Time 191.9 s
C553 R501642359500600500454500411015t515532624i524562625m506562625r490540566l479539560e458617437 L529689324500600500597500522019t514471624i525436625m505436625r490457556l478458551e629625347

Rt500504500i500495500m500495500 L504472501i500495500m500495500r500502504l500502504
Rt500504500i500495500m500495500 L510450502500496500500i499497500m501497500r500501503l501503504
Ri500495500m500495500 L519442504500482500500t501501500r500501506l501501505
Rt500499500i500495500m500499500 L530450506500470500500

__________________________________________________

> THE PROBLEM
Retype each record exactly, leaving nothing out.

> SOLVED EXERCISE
Time 191.9 s
C553 R501642359500600500454500411015t515532624i524562625m506562625r490540566l479539560e458617437 L529689324500600500597500522019t514471624i525436625m505436625r490457556l478458551e629625347

Rt500504500i500495500m500495500 L504472501i500495500m500495500r500502504l500502504
Rt500504500i500495500m500495500 L510450502500496500500i499497500m501497500r500501503l501503504
Ri500495500m500495500 L519442504500482500500t501501500r500501506l501501505
Rt500499500i500495500m500499500 L530450506500470500500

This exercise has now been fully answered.